Ободренная разрешением Хино залезла в постель к Юичиро и, положив ладонь на его грудь, вынудила лечь; сама же прикорнула рядом, положив голову на его плечо и с облегчением прикрыла глаза. Как же хорошо! Если бы еще Кумада немного расслабился…

— Обними меня… — тихо пробормотала Рей.

— Что? — очумевший от счастья парень не сразу осознал суть просьбы красавицы мико.

— Обними и не говори ни слова, — уже громче повторила Хино, с удобством устраиваясь у теплого бока Юичиро.

Понимая, что слова тут и впрямь излишни, Кумада уверенно обхватил Рей рукой за плечи и крепко прижал к себе, свободной рукой принявшись поглаживать девушку по густым и гладким волосам, благоухающим орхидеей. Каждым фибром души он чувствовал глухое отчаяние и некую тоску, что терзали душу Хино, и пытался найти этому объяснение.

Что могло толкнуть Рей в его объятия? Да, они были парой, но при храме не позволяли себе лишнего из-за дедушки; да и сама мико была девушкой строгих правил и железных принципов. Значит, дело совсем плохо, и в ближайшее время должно было случиться что-то непоправимое, иначе Рей не пришла бы к нему. Если бы он мог понять, что гложет любимую, Юичиро бы без колебаний разделил с ней все горести и беды.

Кумада хотел было спросить Рей о причинах, что сподвигли ее на столь решительный и спонтанный шаг, но передумал — не захотел портить красоту и интимность момента. Все, что Юичиро только желал, было сейчас в его руках.
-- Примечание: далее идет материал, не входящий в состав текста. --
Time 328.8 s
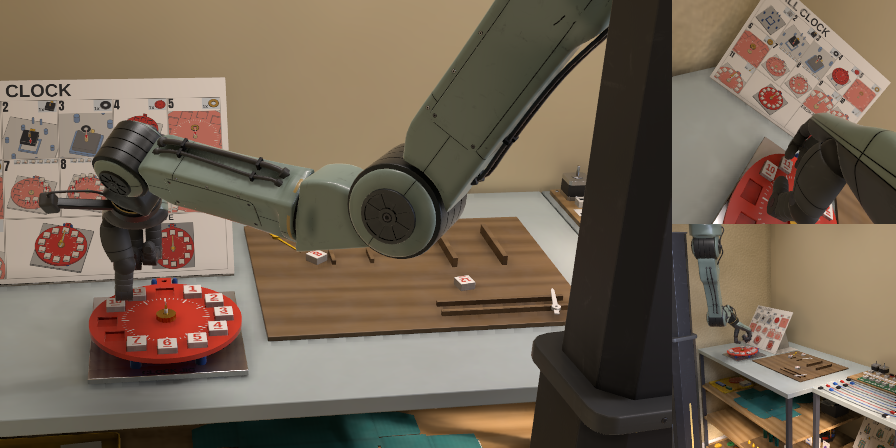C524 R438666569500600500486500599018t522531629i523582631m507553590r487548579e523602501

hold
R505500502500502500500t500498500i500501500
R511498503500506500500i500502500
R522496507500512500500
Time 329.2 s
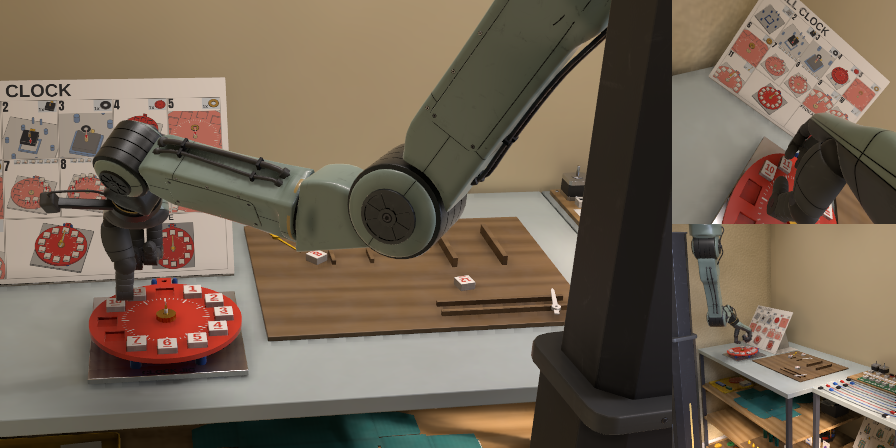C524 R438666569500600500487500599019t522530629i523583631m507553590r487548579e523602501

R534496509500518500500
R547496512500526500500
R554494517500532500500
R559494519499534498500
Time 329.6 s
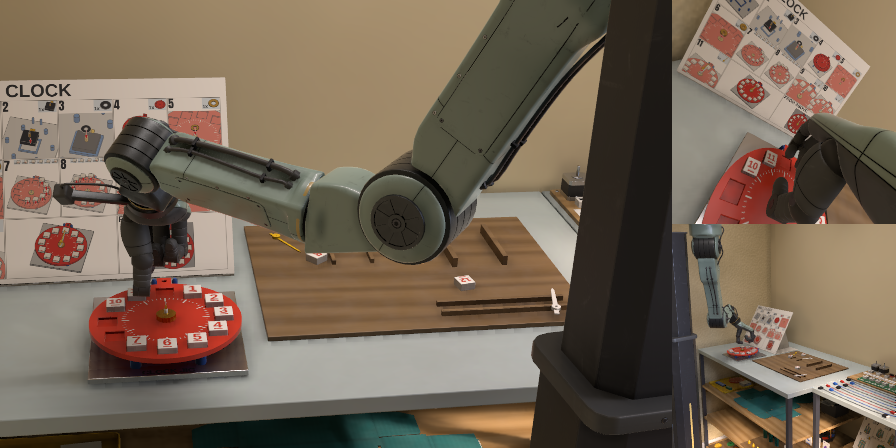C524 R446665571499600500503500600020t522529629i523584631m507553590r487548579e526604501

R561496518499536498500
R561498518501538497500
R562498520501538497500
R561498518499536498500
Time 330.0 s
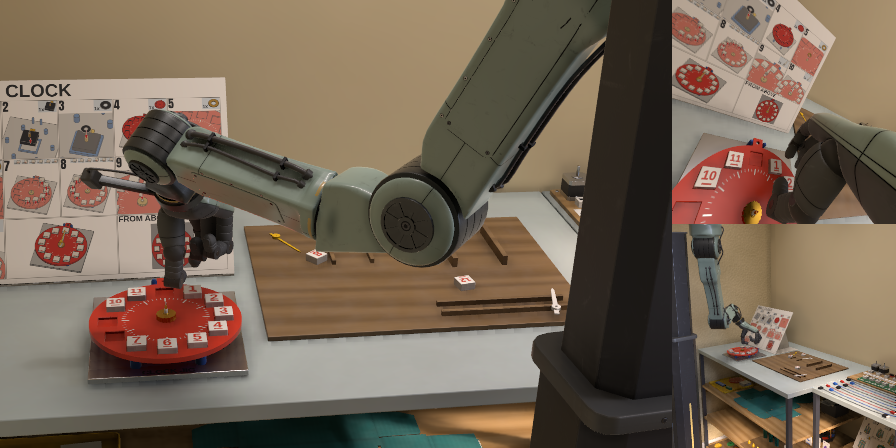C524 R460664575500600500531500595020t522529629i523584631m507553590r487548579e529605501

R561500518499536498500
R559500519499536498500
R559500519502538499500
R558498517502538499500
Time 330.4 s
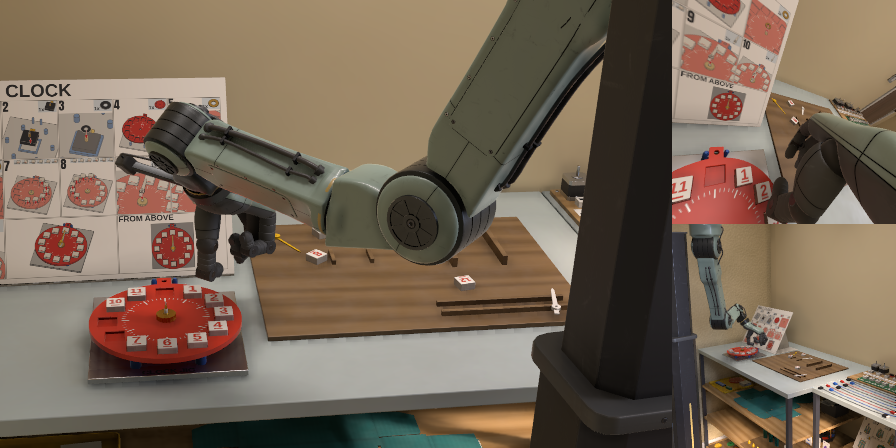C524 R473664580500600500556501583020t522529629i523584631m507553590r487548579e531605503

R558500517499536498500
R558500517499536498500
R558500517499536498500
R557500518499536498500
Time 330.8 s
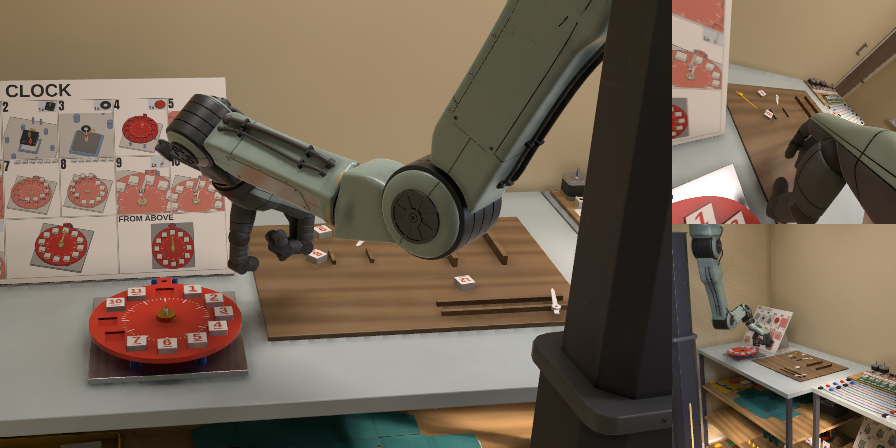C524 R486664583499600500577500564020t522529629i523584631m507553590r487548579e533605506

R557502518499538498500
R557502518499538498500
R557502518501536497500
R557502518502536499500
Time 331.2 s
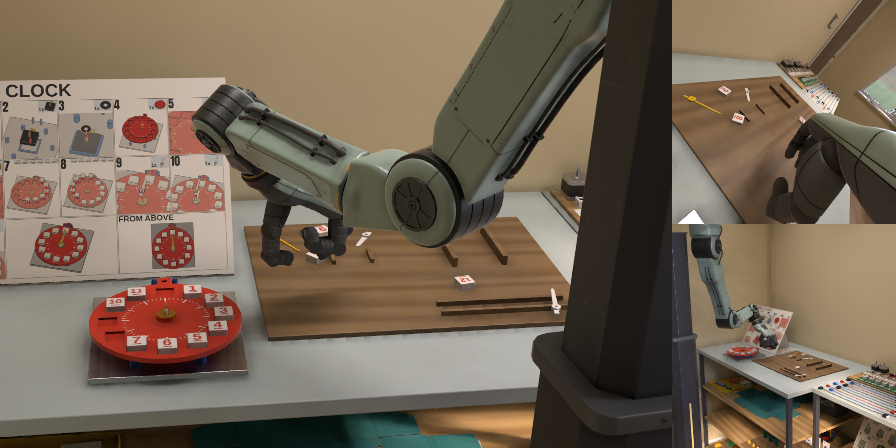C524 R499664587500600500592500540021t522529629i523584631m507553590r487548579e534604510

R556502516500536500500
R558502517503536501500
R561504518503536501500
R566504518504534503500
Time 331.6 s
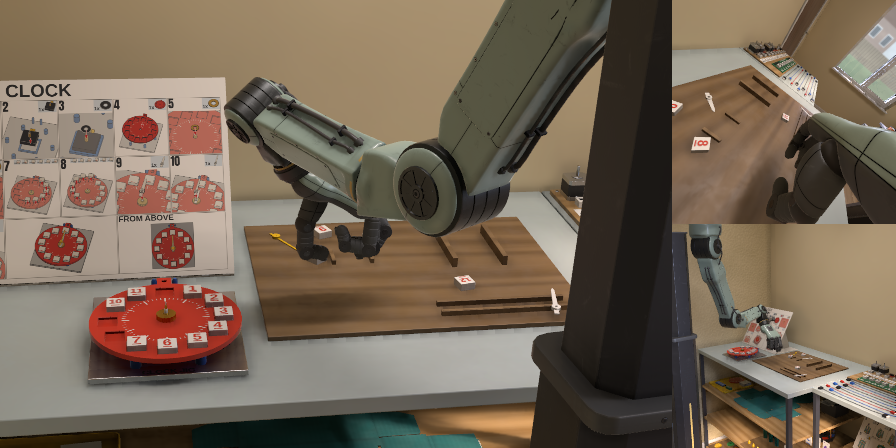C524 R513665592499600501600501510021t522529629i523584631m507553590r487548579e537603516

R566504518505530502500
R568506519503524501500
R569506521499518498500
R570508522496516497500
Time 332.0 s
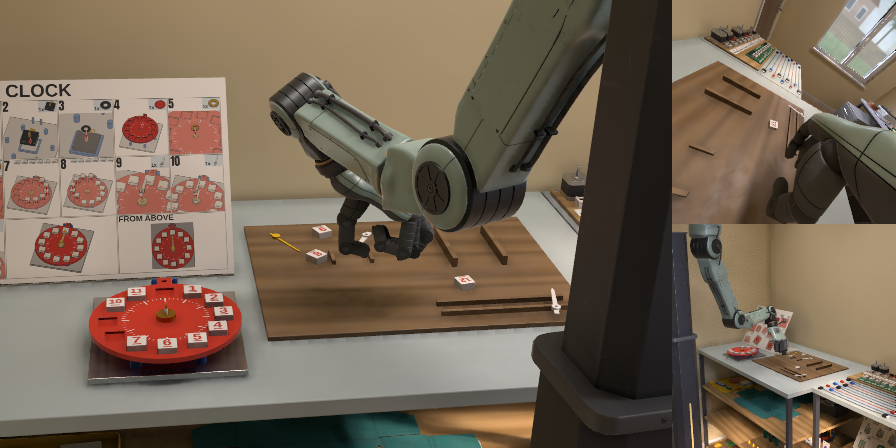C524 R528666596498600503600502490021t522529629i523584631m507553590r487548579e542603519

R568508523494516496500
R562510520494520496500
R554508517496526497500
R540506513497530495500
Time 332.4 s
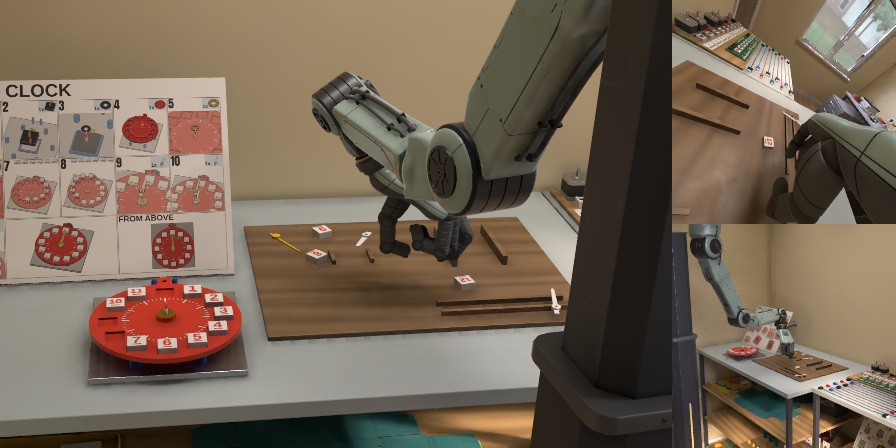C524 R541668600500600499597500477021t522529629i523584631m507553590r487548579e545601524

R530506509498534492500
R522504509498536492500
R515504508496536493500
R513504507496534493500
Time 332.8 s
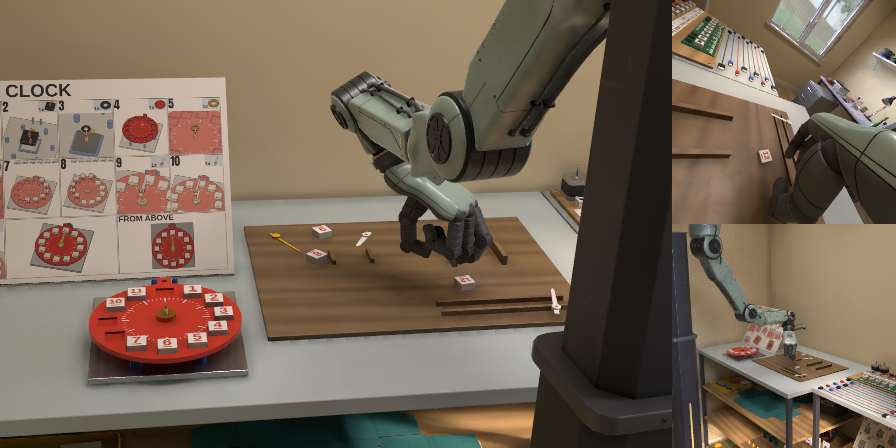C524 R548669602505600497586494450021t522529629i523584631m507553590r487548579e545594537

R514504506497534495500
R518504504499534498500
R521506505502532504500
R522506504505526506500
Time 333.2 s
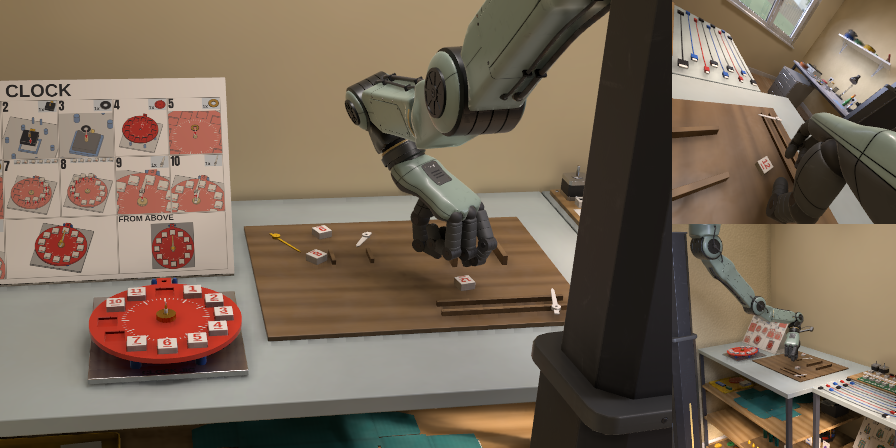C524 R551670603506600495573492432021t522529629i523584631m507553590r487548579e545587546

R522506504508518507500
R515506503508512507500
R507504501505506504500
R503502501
Хино сама пришла к нему, сама удобно устроилась в его объятиях, и молодой мужчина не мог поверить, что все это происходит на самом деле. Может, это всего лишь видение? Стоит пошевелиться, и Рей растает белесой дымкой? Или он спит и видит сон?

Но нет, девушка была рядом. Юичиро чувствовал тепло ее тела, вдыхал сладкий запах волос; и тогда он, осмелев, бережно притянул Хино к себе и покрыл нежными поцелуями ее лоб, щеки и закрытые веки, а затем легонько потерся губами о чуть приоткрытые уста Рей. Девушка с готовностью и даже каким-то отчаянием ответила на его поцелуй, зарывшись пальцами в густую шевелюру Юичиро.

Вдруг словно что-то взорвалось в голове Хино ярким осознанием, и девушка, потрясенная, оторвалась от Кумада, глядя на него так, словно увидела впервые. Глаза Рей невольно защипало от слез, когда она поняла, что любит Юичиро так сильно, что сердце готово выскочить из груди. Ну почему, почему так поздно?!

Словно издалека девушка услышала свой шепот, свое признание в любви. Две слезинки, скатившись по щекам, собрались в уголках рта символом немой скорби, но Кумада тут же осушил их кончиками пальцев, и три ответных слова не заставили себя ждать:

— И я тебя люблю…

Пожалуй, Рей в жизни не плакала столько, сколько в это Рождество. Слезы солеными ручейками струились по ее щекам, а Юичиро все уговаривал ее не плакать, утешал, шепча ей на ухо что-то бессвязное. Хино и самой непривычны были эти непонятные слезы; однако вместе с ними уходила тревога, тоска и боль, уступая место блаженной безмятежности.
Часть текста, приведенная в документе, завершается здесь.